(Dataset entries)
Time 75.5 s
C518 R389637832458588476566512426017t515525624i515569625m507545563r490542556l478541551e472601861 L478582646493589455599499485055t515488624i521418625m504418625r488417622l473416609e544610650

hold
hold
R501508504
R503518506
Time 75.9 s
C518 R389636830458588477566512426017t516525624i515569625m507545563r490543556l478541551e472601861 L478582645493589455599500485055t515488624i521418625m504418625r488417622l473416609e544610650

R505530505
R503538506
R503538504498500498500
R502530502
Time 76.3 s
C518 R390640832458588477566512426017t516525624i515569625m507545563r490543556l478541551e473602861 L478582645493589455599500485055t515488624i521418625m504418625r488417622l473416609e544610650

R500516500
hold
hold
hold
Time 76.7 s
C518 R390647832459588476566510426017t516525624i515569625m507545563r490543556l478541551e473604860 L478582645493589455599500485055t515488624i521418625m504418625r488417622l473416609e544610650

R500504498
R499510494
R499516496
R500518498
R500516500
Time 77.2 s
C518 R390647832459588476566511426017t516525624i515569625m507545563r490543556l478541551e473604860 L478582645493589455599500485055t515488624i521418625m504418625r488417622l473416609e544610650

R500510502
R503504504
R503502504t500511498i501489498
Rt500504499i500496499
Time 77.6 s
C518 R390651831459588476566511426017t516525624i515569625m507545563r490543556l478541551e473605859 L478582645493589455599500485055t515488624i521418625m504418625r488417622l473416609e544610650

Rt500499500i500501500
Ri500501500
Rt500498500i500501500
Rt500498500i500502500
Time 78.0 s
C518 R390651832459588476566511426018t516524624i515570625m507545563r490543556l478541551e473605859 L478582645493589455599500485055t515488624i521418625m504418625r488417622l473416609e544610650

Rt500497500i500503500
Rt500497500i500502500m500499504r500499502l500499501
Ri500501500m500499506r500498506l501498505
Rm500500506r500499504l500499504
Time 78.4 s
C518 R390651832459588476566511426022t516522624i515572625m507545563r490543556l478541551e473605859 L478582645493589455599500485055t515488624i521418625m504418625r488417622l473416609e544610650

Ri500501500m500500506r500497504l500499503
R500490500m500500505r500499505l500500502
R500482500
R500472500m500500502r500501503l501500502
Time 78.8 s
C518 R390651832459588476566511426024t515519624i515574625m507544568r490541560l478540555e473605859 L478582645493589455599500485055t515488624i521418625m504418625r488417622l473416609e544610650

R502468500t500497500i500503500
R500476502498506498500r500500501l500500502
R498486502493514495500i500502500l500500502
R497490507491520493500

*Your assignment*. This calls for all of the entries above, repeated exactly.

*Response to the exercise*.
Time 75.5 s
C518 R389637832458588476566512426017t515525624i515569625m507545563r490542556l478541551e472601861 L478582646493589455599499485055t515488624i521418625m504418625r488417622l473416609e544610650

hold
hold
R501508504
R503518506
Time 75.9 s
C518 R389636830458588477566512426017t516525624i515569625m507545563r490543556l478541551e472601861 L478582645493589455599500485055t515488624i521418625m504418625r488417622l473416609e544610650

R505530505
R503538506
R503538504498500498500
R502530502
Time 76.3 s
C518 R390640832458588477566512426017t516525624i515569625m507545563r490543556l478541551e473602861 L478582645493589455599500485055t515488624i521418625m504418625r488417622l473416609e544610650

R500516500
hold
hold
hold
Time 76.7 s
C518 R390647832459588476566510426017t516525624i515569625m507545563r490543556l478541551e473604860 L478582645493589455599500485055t515488624i521418625m504418625r488417622l473416609e544610650

R500504498
R499510494
R499516496
R500518498
R500516500
Time 77.2 s
C518 R390647832459588476566511426017t516525624i515569625m507545563r490543556l478541551e473604860 L478582645493589455599500485055t515488624i521418625m504418625r488417622l473416609e544610650

R500510502
R503504504
R503502504t500511498i501489498
Rt500504499i500496499
Time 77.6 s
C518 R390651831459588476566511426017t516525624i515569625m507545563r490543556l478541551e473605859 L478582645493589455599500485055t515488624i521418625m504418625r488417622l473416609e544610650

Rt500499500i500501500
Ri500501500
Rt500498500i500501500
Rt500498500i500502500
Time 78.0 s
C518 R390651832459588476566511426018t516524624i515570625m507545563r490543556l478541551e473605859 L478582645493589455599500485055t515488624i521418625m504418625r488417622l473416609e544610650

Rt500497500i500503500
Rt500497500i500502500m500499504r500499502l500499501
Ri500501500m500499506r500498506l501498505
Rm500500506r500499504l500499504
Time 78.4 s
C518 R390651832459588476566511426022t516522624i515572625m507545563r490543556l478541551e473605859 L478582645493589455599500485055t515488624i521418625m504418625r488417622l473416609e544610650

Ri500501500m500500506r500497504l500499503
R500490500m500500505r500499505l500500502
R500482500
R500472500m500500502r500501503l501500502
Time 78.8 s
C518 R390651832459588476566511426024t515519624i515574625m507544568r490541560l478540555e473605859 L478582645493589455599500485055t515488624i521418625m504418625r488417622l473416609e544610650

R502468500t500497500i500503500
R500476502498506498500r500500501l500500502
R498486502493514495500i500502500l500500502
R497490507491520493500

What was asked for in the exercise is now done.